Claims by Boris Johnson’s re-election campaign that crime on buses has fallen 30% “across London” have been questioned by Liberal Democrats at City Hall who claim the the Mayor is using “misleading” figures.
Election ‘newspapers’ distributed by Johnson’s campaign claim figures published by Transport for London “show that the chance of being a victim of crime on the capital’s bus network is now at its lowest level since records began” thanks to a fall of 30% in crime across the bus network.
However LibDem Assembly Member Caroline Pidgeon says official figures actually show an increase in bus crime “in more than one third of London Boroughs” between April 2010 to March 2011.
The row follows an earlier warning by the UK Statistics Authority that the Mayor’s use of crime statistics “was damaging to public trust in the statistics produced by Transport for London.”
In a letter to the Mayor, Authority Chair Sir Michael Scholar said Johnson had used TfL’s figures “as part of a media event to publicise the success of your policies, some time ahead of their normal release date”.

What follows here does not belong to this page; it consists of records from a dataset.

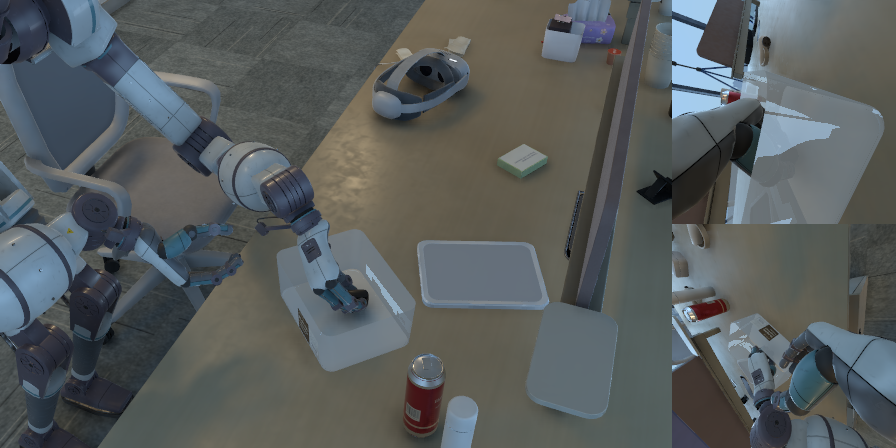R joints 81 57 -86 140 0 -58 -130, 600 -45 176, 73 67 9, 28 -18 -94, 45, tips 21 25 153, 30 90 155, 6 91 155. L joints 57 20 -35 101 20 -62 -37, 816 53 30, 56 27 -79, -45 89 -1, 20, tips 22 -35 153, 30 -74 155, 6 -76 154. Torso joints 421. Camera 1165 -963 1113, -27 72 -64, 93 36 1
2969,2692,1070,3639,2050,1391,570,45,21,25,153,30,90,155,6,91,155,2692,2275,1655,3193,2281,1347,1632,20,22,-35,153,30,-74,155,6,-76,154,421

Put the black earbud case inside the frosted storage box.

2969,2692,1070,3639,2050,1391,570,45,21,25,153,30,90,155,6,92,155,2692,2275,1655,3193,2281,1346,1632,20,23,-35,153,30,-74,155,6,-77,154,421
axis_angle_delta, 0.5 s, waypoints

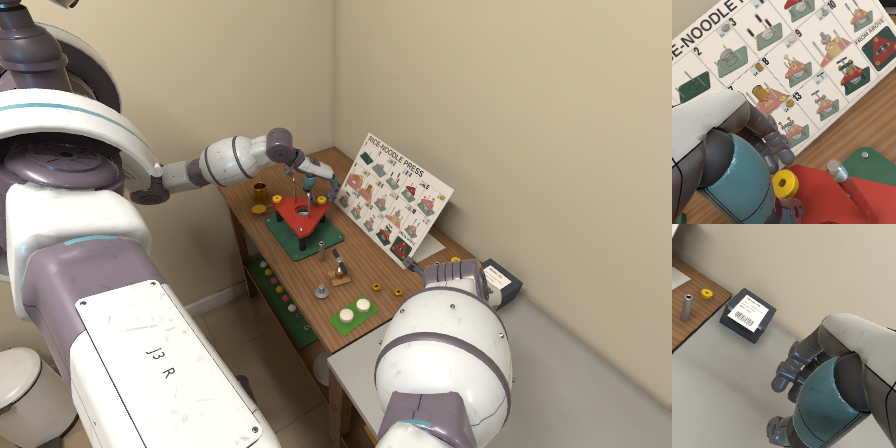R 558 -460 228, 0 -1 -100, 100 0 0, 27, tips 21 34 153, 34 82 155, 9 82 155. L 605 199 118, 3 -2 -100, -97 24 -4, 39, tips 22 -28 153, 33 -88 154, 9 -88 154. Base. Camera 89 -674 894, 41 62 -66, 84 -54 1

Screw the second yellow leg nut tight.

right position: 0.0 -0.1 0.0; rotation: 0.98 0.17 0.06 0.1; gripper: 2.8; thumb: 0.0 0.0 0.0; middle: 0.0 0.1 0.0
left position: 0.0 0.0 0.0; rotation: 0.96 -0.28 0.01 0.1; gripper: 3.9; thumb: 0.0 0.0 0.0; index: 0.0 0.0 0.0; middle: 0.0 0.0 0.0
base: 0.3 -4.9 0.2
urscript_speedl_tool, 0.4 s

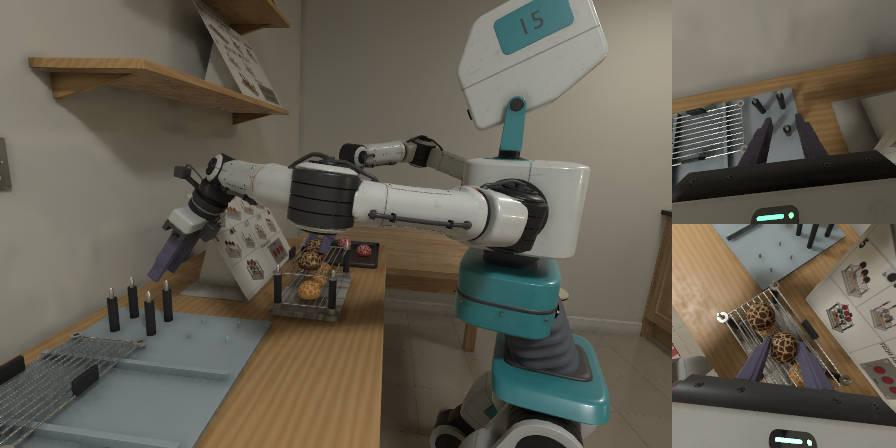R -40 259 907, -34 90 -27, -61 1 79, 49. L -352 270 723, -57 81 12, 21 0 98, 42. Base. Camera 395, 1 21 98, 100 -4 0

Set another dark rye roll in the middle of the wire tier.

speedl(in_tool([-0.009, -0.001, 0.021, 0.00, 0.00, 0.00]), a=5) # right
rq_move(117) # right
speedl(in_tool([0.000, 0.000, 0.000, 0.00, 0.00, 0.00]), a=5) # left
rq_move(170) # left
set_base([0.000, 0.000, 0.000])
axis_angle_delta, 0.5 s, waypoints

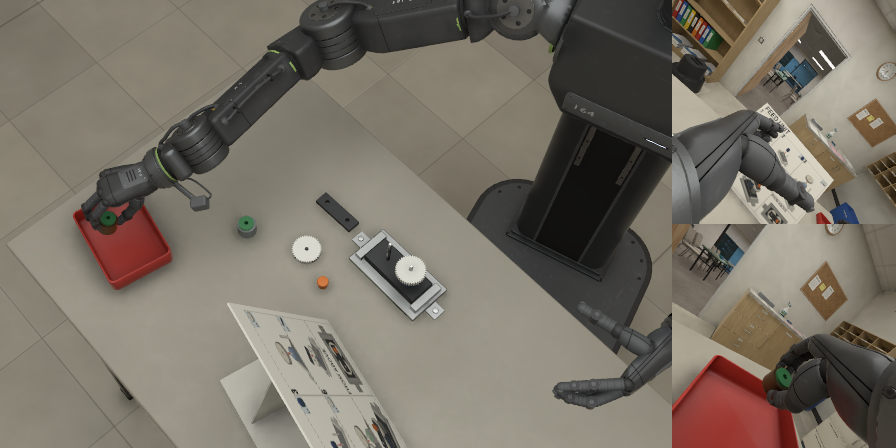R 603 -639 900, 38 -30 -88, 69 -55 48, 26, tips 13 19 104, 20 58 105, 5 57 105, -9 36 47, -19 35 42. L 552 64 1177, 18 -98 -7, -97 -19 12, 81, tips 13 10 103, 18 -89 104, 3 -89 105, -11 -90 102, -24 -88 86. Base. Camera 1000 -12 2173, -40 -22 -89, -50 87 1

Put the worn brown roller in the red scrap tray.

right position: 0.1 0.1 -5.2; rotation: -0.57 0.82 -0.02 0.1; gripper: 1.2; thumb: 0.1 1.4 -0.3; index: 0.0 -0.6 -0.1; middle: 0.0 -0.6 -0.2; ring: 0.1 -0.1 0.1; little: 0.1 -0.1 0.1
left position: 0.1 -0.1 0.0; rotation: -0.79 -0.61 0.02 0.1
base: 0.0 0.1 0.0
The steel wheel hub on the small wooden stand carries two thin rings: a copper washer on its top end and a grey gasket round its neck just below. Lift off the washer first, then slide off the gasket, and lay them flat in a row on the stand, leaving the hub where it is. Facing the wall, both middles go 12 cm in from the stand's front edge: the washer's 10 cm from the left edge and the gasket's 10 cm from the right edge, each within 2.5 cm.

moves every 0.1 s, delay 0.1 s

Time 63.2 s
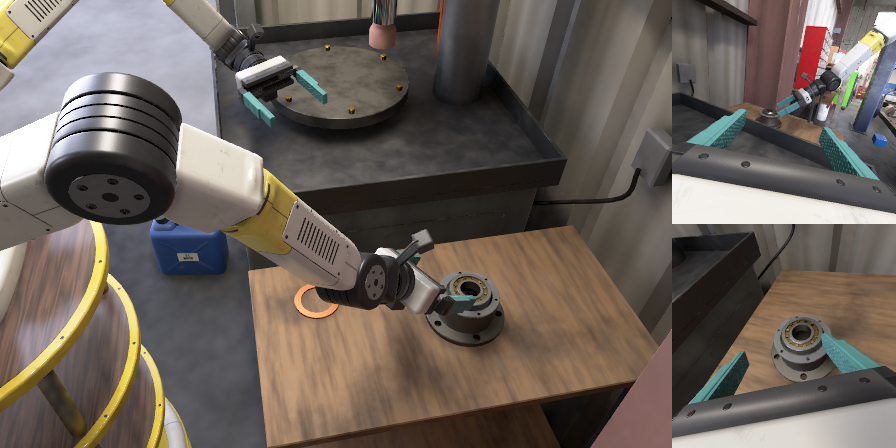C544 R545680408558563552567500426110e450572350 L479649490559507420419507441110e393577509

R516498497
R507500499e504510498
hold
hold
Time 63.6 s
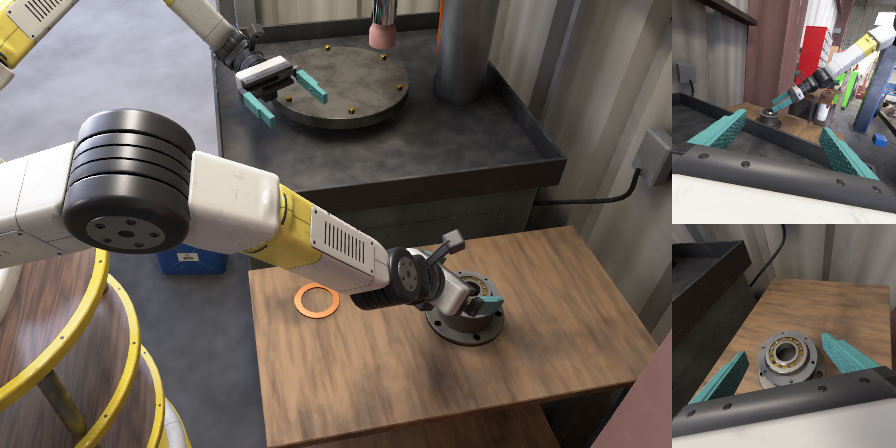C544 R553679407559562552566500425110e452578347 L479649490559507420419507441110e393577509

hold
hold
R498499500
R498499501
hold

Sir Michael also indicated he would ask Ministers to to reclassify TfL’s statistics as official statistics to ensure that they are “treated with the same care and propriety as is now required by law for the most significant official statistics.”
The rebuke led to calls from opposition parties on the London Assembly for the Mayor to voluntarily abide by the Authority’s Code of Conduct.
Comenting on the Mayor’s election claims, Pidgeon said: “just three months ago the chairman of the UK Statistics Authority warned Boris Johnson that the way he was using the bus crime data could ‘be damaging to public trust in the statistics’.
“Sadly the Mayor has totally ignored this warning and is up to his old tricks of using misleading figures. It is simply wrong to suggest that bus crime is falling across the whole of London, when in fact in more than one third of boroughs it is increasing – and in some boroughs significantly.”
“Even where there has been some fall in the figures there should be no grounds for complacency about the level of crime on London’s buses. Bus crime is a problem everywhere, and in far too many places it is a growing problem.”